S.L. Huang’s Cas Russell series has a complicated publication history, it turns out. Huang wrote four self-published novels, and then when the series got picked up for commercial publication from Tor, she did some revisions on the first two, and followed them up with a third, brand-new book. (I guess the other two self-published books will come later, but not sure.)

I mention this, because I read the self-published, CC-licensed version of the first book; and then once I realized that the series was being changed around, switched over to the commercial versions for the next two. Mostly this was okay, but it’s clear that the ending of the first book is significantly different in the self-published version, so there’s a degree to which I read a fictional alt-history. I recommend sticking to the commercial versions for consistency.

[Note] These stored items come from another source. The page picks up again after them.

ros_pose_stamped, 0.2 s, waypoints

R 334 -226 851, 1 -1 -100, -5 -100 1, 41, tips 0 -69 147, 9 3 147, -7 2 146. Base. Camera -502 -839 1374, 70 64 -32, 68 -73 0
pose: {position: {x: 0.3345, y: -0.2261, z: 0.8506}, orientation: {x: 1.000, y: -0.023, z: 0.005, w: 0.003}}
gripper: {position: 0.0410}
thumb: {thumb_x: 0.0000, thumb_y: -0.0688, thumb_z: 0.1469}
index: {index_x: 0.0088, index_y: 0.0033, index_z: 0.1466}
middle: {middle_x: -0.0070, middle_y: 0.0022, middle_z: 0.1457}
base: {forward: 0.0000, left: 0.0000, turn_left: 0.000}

So okay, with that complication out of the way: These are books about a kind of mathematical superhero. The conceit is that Cas Russell can do math so super-well that she can e.g. calculate the trajectory of a projectile to an implausible degree of precision and in realtime can perfectly dodge every hit in a fight while engaging in complicated bankshot hits. Yes, that’s not how math works, but it’s the premise so roll with it.

At any rate, these abilities come in handy in her job as a private investigator, because obviously she gets into trouble pretty quickly when it turns out that a case she’s on isn’t quite what it seems. I don’t want to give anything away, but the enemy of the first book is interesting, and the way everything plays out is fun and fast-reading. I read it on an airplane, and it’s a great airplane book.

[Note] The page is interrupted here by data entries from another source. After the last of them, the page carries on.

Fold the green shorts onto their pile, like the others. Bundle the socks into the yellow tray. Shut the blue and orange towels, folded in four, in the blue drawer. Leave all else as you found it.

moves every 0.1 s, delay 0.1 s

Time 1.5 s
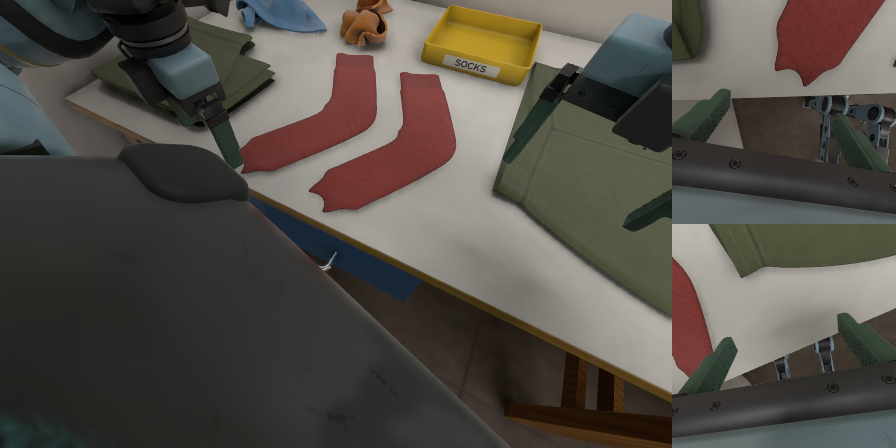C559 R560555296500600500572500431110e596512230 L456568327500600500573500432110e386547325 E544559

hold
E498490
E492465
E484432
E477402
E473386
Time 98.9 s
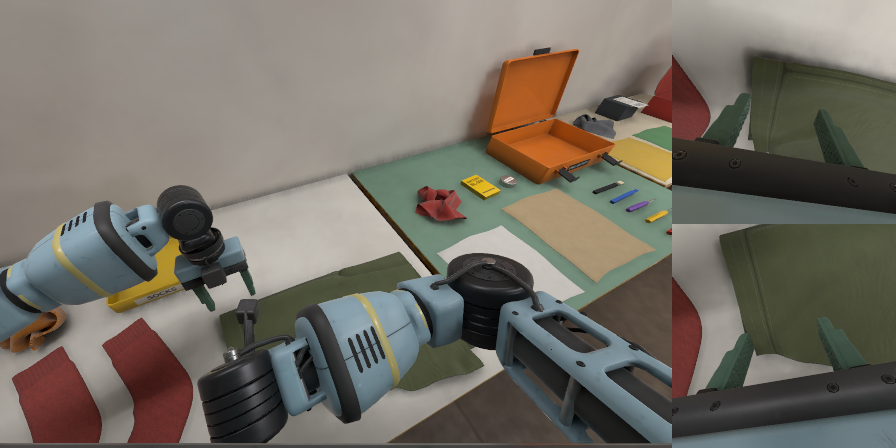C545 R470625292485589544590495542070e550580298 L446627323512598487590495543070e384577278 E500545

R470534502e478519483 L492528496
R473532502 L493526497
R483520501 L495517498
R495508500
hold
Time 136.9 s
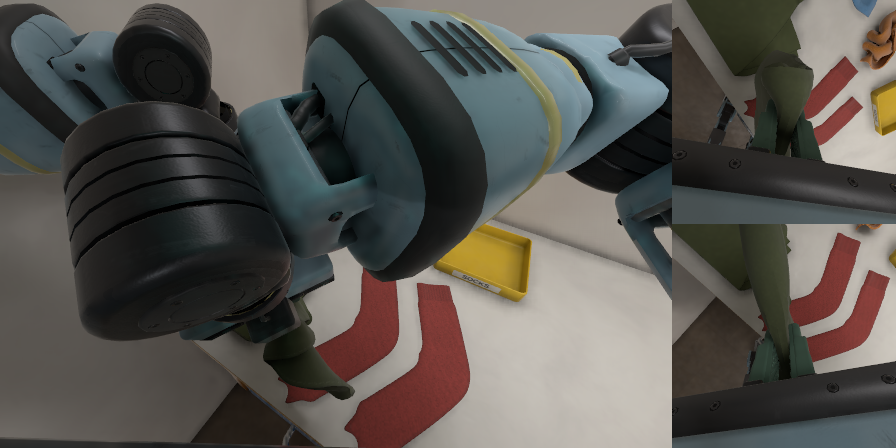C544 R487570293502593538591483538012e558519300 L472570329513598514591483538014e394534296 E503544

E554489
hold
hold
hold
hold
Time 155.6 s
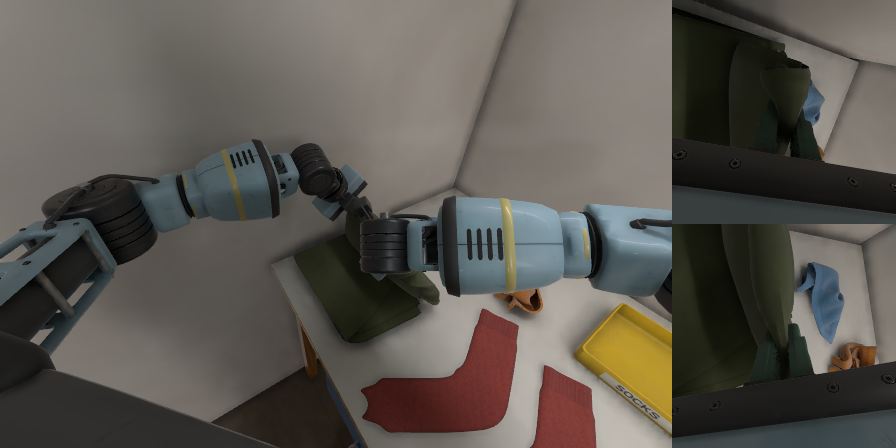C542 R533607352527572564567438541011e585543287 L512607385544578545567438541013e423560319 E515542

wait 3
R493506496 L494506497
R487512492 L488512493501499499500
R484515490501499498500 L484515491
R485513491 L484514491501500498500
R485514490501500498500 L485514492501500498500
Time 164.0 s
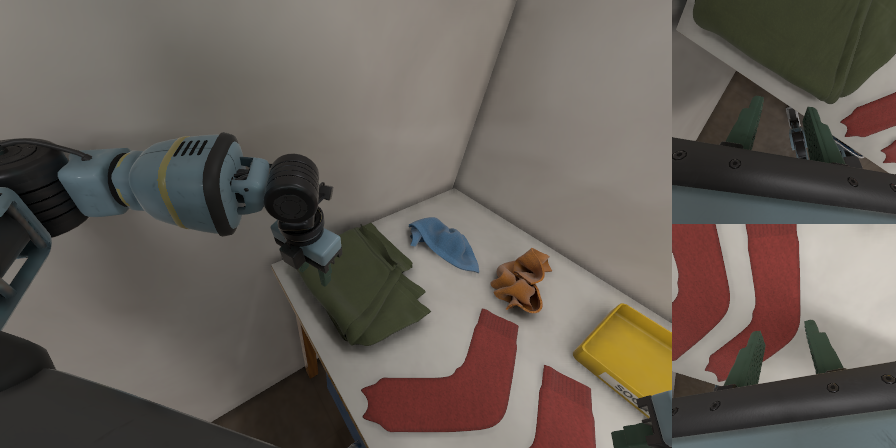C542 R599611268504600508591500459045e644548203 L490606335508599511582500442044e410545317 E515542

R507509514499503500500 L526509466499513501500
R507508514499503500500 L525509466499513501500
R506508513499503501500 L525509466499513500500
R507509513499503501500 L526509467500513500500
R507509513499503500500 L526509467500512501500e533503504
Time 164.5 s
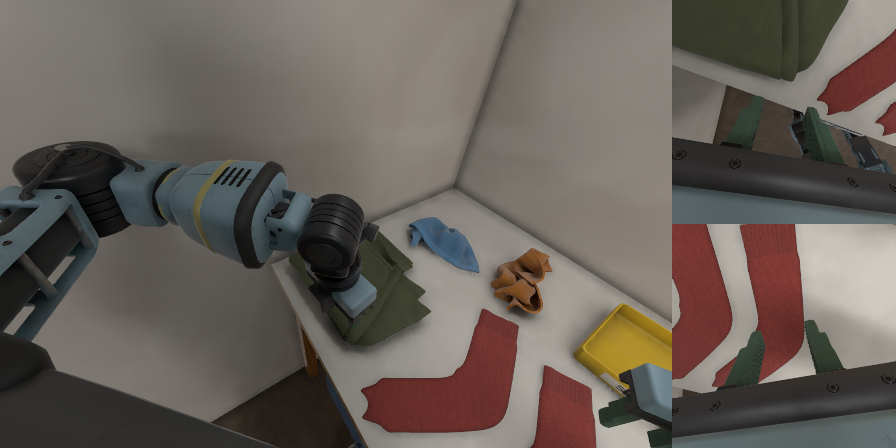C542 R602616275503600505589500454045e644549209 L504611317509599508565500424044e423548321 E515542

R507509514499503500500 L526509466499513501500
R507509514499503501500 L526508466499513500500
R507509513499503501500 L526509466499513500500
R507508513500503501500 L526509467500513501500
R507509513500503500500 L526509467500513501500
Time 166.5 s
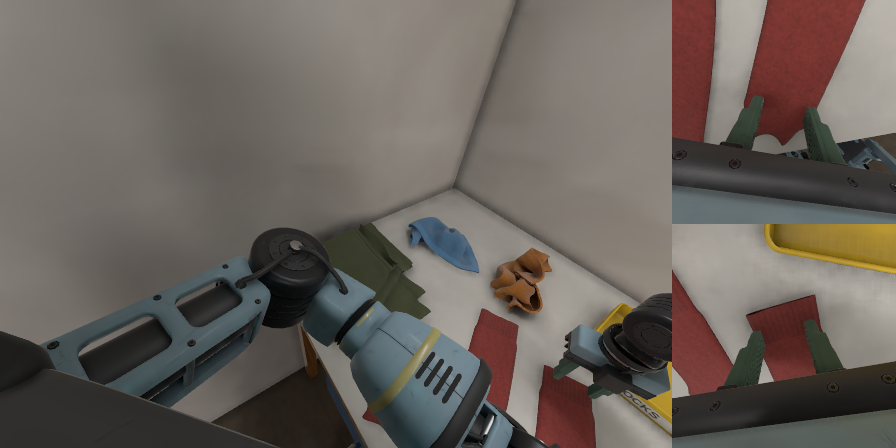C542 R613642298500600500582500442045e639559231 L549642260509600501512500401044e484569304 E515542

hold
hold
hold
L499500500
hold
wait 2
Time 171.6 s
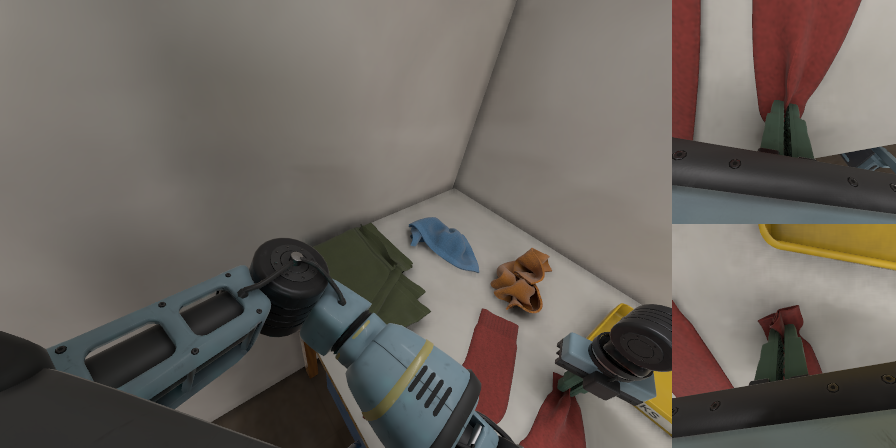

The next two books, though, were kind of a let-down for me, because they didn’t go in the direction I wanted. What I wanted was… more of the first book. Another case, another villain, go. But what we got was Russell having to confront her mysterious past in a way that’s grimmer and darker and full of interesting ethical dilemmas. Which is fine as far as it goes, they’re good books, but you know how nobody uses “grim,” “dark,” or “ethical dilemma” as synonyms for fun? Yeah, they’re less fun.

Still, I did read through them quickly, and when a fourth one gets published, I’ll read that, too. Recommended.